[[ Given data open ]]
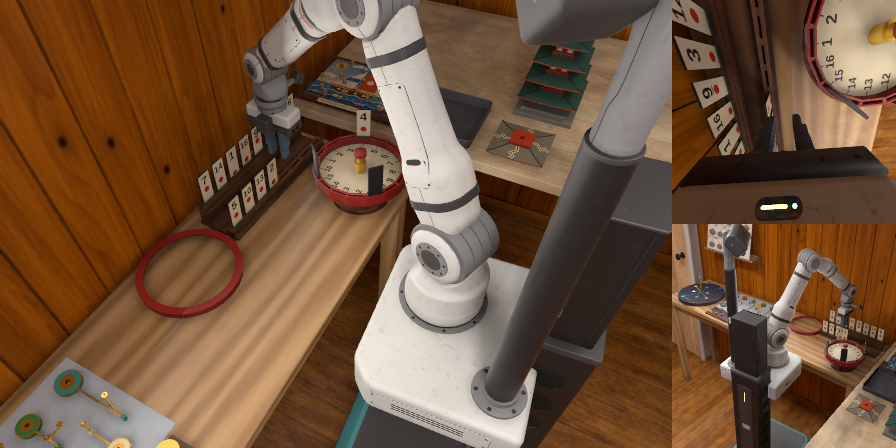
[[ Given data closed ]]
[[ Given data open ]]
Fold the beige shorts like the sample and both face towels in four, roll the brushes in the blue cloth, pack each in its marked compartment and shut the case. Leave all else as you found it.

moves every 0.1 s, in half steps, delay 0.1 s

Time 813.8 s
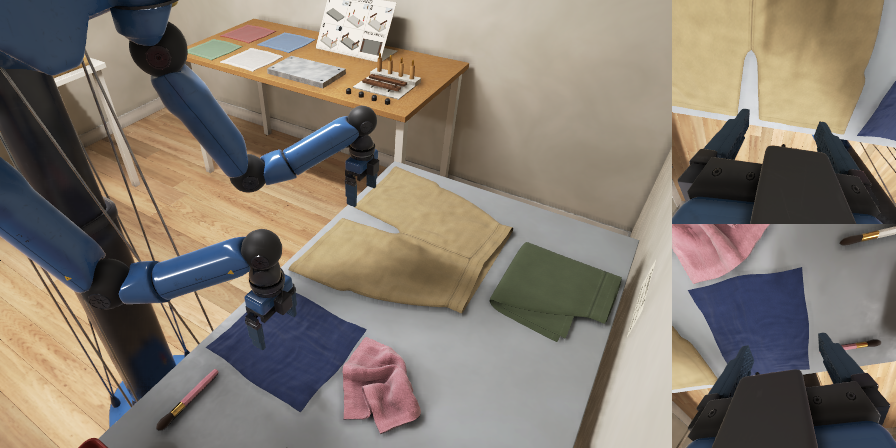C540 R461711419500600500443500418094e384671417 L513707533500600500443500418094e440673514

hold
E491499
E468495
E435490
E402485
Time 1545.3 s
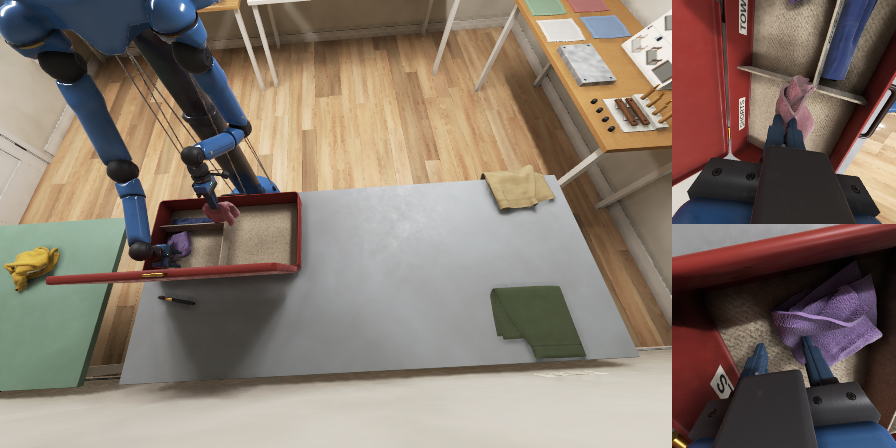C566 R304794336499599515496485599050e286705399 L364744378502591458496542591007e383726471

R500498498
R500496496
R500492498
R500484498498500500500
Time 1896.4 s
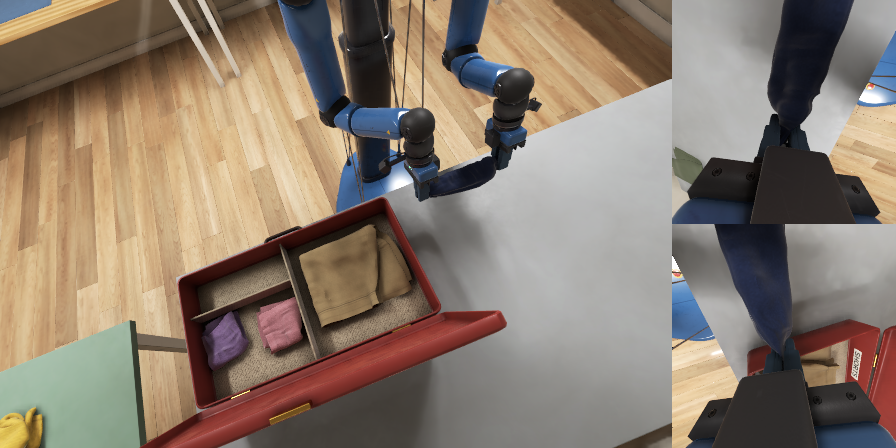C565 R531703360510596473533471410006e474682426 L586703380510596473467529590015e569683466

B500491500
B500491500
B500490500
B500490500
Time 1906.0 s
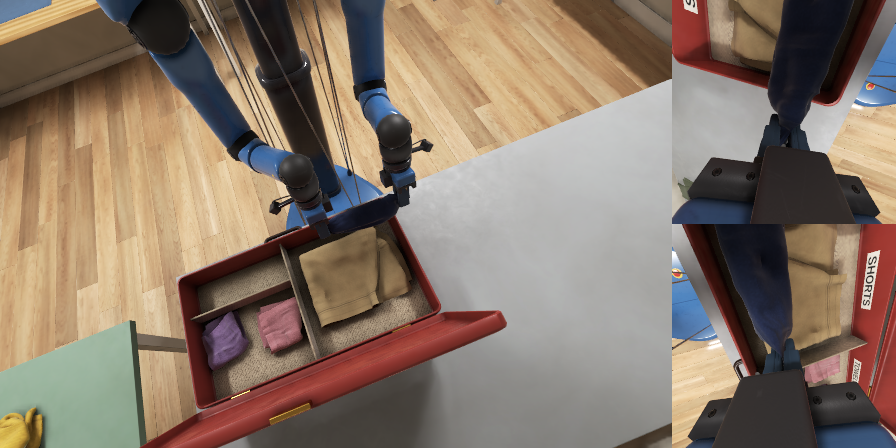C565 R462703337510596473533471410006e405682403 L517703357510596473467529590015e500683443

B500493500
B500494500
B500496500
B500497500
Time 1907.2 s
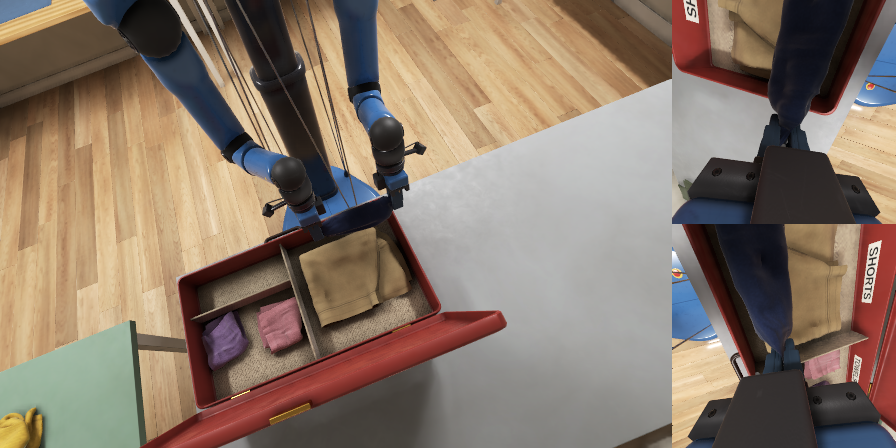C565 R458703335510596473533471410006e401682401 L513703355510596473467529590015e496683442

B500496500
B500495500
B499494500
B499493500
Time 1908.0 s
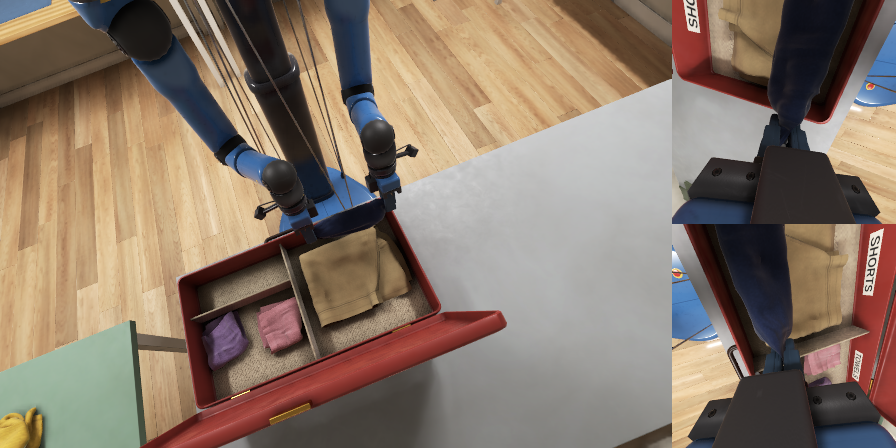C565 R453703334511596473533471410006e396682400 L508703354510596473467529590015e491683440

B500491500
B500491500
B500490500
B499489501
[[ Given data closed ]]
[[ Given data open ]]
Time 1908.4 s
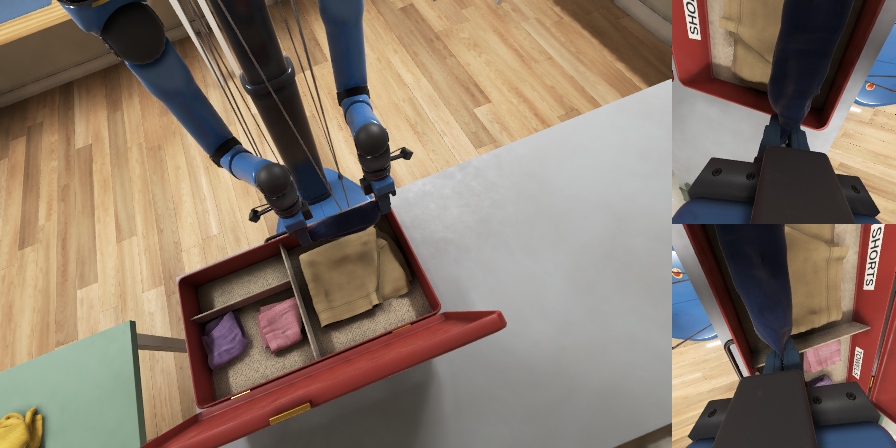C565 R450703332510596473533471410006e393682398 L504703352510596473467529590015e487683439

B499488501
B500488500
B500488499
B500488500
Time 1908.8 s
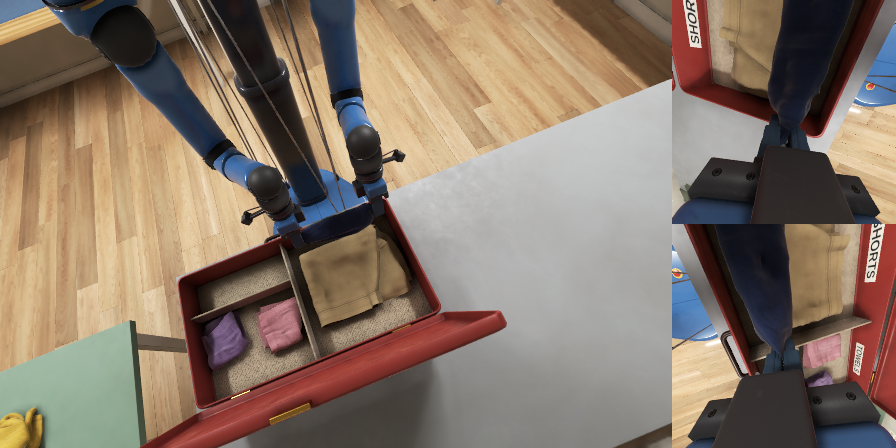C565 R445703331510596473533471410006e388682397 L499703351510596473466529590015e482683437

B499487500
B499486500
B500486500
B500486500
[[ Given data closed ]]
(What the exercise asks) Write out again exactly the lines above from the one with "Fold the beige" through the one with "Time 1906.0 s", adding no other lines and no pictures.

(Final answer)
Fold the beige shorts like the sample and both face towels in four, roll the brushes in the blue cloth, pack each in its marked compartment and shut the case. Leave all else as you found it.

moves every 0.1 s, in half steps, delay 0.1 s

Time 813.8 s
C540 R461711419500600500443500418094e384671417 L513707533500600500443500418094e440673514

hold
E491499
E468495
E435490
E402485
Time 1545.3 s
C566 R304794336499599515496485599050e286705399 L364744378502591458496542591007e383726471

R500498498
R500496496
R500492498
R500484498498500500500
Time 1896.4 s
C565 R531703360510596473533471410006e474682426 L586703380510596473467529590015e569683466

B500491500
B500491500
B500490500
B500490500
Time 1906.0 s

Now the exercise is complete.